Prof
Barbara Kellerman asks those in charge of leadership-development programs to
question the assumptions the industry promotes:
·
Leadership
can be learned by most—quickly and easily; over months, weeks or weekends.
·
Leaders
matter more than anyone else.
·
Followers
are secondary.
·
Context
is tertiary.
She
also suggests several important mindset shifts based on these assumptions:
We
cannot stop or slow bad leadership by changing human nature. No amount of
preaching or sermonizing—no exhortations to virtuous conduct, uplifting
thoughts or wholesome habits—will obviate the fact that our nature is constant
(even when our behaviors change).
We
cannot stop or slow bad leadership without stopping and slowing bad
followership. Leaders and followers are always interdependent.
We
cannot stop or slow bad leadership by sticking our heads in the sand. Amnesia,
wishful thinking, the lies we tell as individuals and organizations, and all of
the other mind games we play to deny or distort reality get us nowhere.
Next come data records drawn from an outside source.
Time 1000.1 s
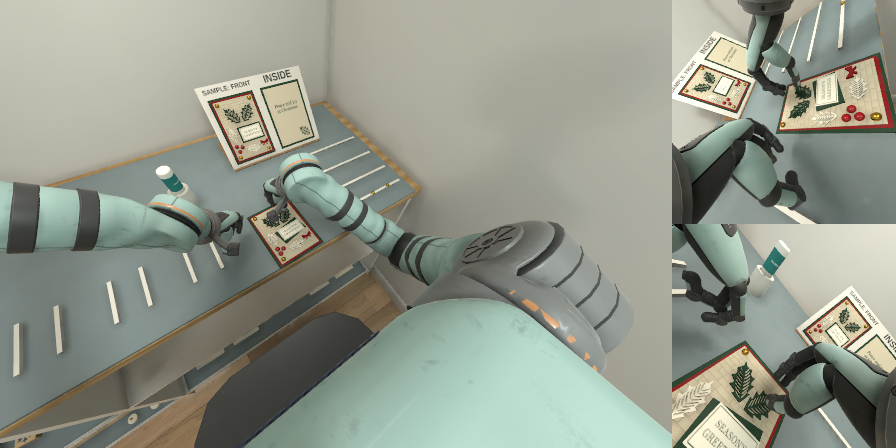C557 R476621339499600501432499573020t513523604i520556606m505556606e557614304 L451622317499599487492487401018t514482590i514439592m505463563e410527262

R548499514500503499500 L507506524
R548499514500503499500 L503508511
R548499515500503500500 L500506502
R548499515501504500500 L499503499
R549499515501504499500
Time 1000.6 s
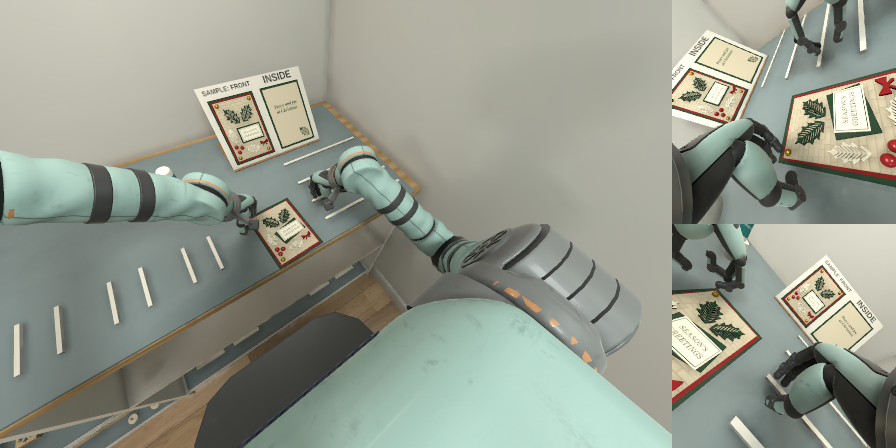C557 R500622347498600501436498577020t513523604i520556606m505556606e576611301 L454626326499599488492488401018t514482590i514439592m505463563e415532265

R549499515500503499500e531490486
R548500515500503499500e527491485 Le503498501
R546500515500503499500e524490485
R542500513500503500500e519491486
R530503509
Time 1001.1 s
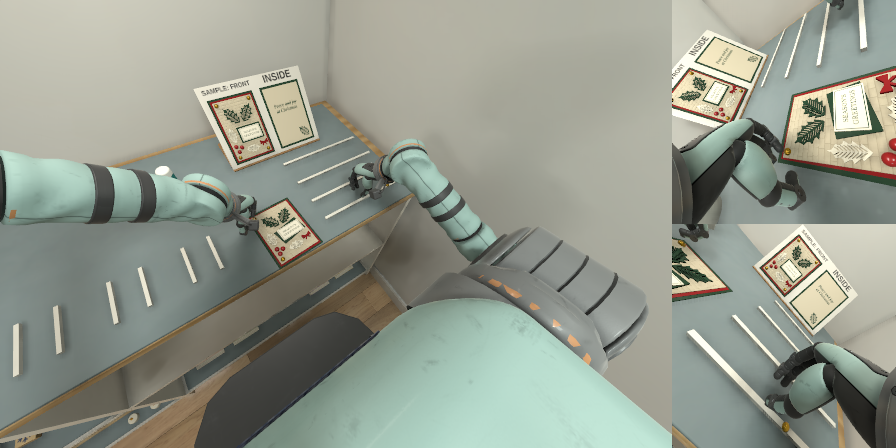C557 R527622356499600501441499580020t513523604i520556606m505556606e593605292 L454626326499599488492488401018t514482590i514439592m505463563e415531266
Avoidance insures us to the costs and casualties of bad leadership, allowing
them to fester.
What Leaders Can Do
Leaders
can become more effective and ethical by following these steps:
Remember the mission.
Limit tenure in positions of power; share
power.
Establish checks and balances.
Avoid groupthink; ask the right kinds of
questions.
Establish a culture of openness in which
diversity and dissent are encouraged.
Don’t believe your own hype; get and stay
real.
Compensate for your weaknesses by hiring and
delegating well.
Develop a personal support system (mentor,
advisor, coach, best friend).
Stay balanced and healthy.
Be creative, reflective and flexible.
Question assumptions; get reliable and
complete information.
What Followers Can
Do
If
bad leaders are to be stopped or slowed, followers must play a bigger part.
But
many followers consider the price of intervention to be too high. There are
real benefits for going along, along with real costs and risks for not going
along. We often choose to mind our own business. Nevertheless, incompetent and unethical leaders cannot
function without followers.
Followers
can strengthen their ability to resist bad leaders by observing these
guidelines:
Empower yourself.
Hold leaders accountable; use checks and
balances already in place.
Find allies; develop your own sources of
information.
Be loyal to the whole, not to any one
person.
Be a watchdog (especially if the board seems
too compliant).
Be skeptical; leaders are not gods.
Take collective action (even on a modest
scale, such as assembling a small group to talk to the boss).
Luckily,
more followers are stepping up to the plate, demonstrating a willingness to
share responsibilities, power, authority and influence. They know that once bad
leaders are entrenched, they seldom change or quit of their own volition. It’s
up to us to insist on change—or an early exit.